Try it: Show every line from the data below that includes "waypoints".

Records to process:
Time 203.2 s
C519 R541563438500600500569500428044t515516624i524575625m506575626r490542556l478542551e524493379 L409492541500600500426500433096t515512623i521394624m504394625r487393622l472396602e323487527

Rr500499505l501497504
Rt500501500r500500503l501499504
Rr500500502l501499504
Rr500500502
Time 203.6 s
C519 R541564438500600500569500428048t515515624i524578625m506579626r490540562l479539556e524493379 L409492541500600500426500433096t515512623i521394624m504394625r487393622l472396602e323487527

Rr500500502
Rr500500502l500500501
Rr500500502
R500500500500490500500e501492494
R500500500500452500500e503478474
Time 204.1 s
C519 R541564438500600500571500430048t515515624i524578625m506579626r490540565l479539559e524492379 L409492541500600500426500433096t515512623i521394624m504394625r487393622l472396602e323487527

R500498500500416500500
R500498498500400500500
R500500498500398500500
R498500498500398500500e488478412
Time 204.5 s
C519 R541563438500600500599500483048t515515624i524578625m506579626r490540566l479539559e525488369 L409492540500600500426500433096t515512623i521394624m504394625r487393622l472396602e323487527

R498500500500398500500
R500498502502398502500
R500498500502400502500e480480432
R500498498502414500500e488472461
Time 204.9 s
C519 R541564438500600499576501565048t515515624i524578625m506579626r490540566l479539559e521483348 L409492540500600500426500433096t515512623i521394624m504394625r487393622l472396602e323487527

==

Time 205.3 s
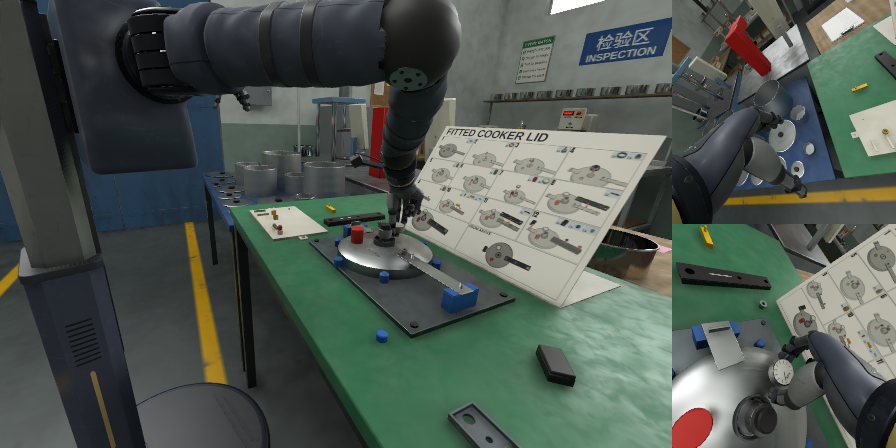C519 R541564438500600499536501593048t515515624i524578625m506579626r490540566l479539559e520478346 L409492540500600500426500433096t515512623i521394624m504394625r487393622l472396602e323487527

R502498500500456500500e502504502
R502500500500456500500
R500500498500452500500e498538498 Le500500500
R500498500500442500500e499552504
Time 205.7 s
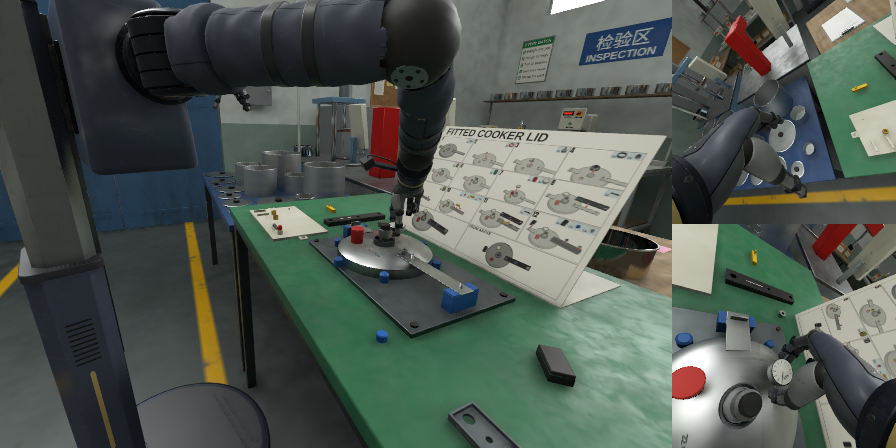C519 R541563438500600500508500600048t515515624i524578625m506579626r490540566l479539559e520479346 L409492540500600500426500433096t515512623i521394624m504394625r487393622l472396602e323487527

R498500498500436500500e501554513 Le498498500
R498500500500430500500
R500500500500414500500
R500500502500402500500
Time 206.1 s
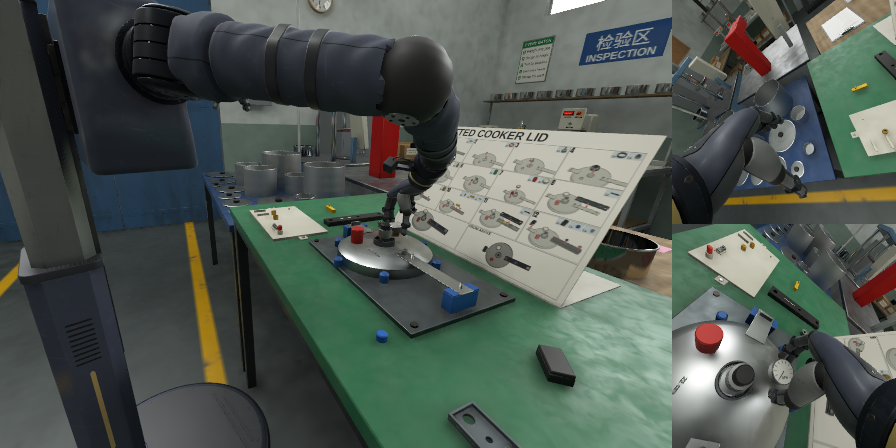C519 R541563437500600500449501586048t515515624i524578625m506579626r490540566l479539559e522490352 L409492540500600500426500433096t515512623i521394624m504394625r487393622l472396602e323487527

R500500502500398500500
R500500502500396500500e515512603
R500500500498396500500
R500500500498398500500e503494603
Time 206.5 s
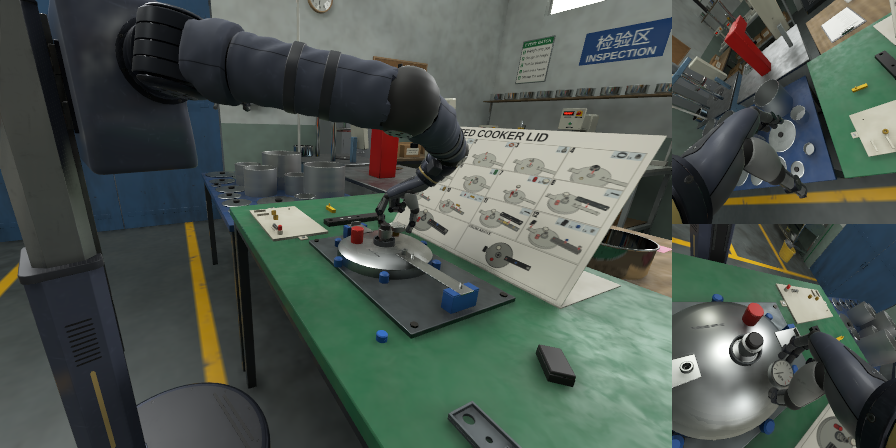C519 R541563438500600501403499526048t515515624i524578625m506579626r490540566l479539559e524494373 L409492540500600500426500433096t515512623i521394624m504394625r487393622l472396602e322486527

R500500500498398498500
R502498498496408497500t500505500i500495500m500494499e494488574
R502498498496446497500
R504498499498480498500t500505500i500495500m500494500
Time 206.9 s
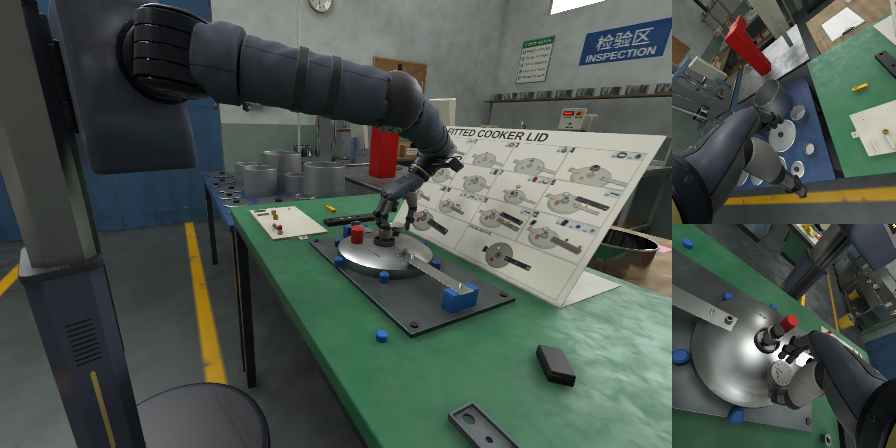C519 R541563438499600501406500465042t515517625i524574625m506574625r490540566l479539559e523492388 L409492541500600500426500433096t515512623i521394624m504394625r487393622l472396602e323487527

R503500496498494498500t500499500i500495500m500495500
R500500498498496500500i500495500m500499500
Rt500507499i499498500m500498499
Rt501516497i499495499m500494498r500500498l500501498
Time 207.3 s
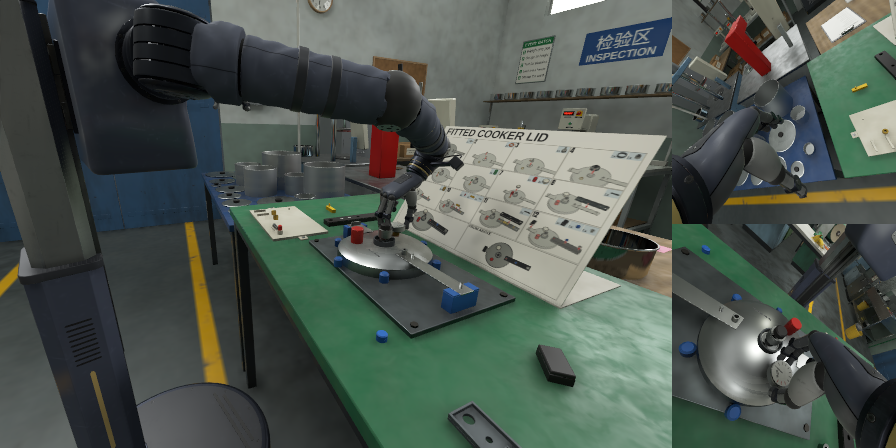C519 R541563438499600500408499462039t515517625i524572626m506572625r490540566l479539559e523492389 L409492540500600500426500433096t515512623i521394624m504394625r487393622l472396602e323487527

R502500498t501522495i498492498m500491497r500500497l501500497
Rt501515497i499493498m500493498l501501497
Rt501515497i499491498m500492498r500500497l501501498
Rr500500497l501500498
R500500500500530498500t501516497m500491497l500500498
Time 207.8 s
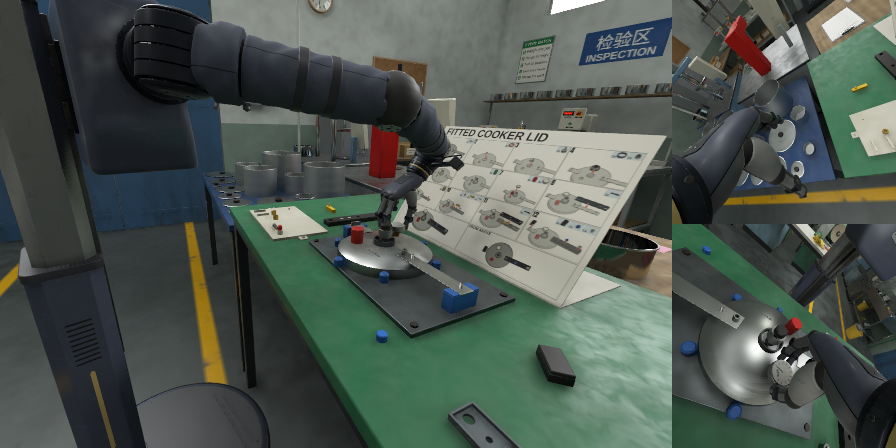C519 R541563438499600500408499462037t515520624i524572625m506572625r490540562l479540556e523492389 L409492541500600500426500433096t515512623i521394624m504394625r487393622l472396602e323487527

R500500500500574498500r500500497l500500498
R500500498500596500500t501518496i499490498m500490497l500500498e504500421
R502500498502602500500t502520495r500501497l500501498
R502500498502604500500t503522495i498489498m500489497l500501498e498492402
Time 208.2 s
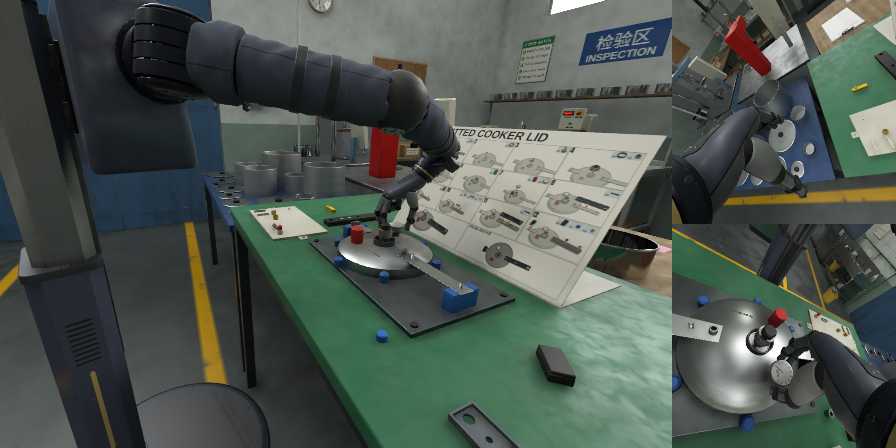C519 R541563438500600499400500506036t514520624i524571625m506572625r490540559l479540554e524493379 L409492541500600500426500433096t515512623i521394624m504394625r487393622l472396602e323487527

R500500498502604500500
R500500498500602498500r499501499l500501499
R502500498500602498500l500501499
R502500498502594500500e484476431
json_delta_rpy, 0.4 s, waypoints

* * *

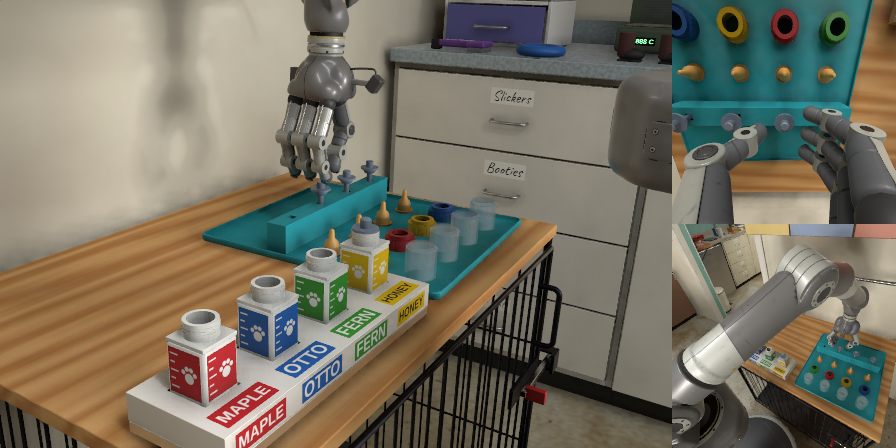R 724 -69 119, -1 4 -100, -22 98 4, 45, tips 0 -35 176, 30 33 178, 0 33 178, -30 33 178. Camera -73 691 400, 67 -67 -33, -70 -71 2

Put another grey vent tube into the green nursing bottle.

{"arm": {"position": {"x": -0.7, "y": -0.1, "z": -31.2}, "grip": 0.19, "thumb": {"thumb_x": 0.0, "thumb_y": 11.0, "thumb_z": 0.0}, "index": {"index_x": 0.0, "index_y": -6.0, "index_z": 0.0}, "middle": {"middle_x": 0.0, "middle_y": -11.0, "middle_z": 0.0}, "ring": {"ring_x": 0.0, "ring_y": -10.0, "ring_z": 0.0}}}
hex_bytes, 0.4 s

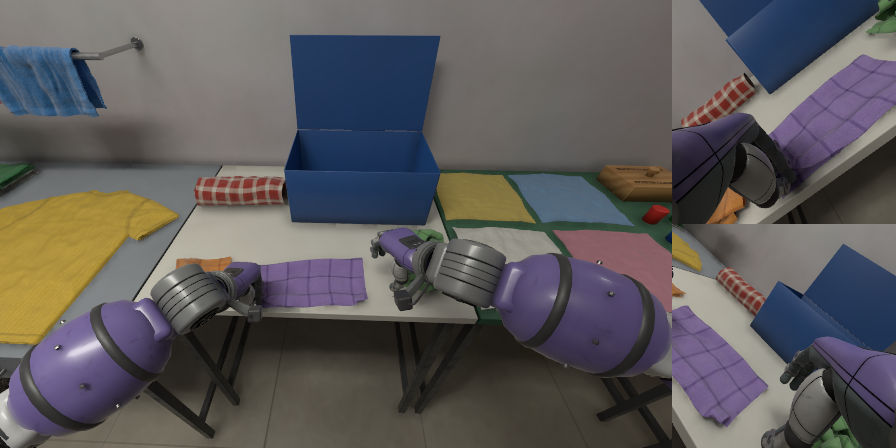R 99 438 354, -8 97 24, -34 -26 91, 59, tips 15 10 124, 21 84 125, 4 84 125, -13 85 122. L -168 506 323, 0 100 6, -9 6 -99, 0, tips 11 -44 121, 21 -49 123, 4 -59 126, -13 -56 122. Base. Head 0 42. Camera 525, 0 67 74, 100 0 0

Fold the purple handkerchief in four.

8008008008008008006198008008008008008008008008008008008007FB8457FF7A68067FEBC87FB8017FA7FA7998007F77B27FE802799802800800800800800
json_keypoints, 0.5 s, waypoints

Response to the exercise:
json_delta_rpy, 0.4 s, waypoints
json_keypoints, 0.5 s, waypoints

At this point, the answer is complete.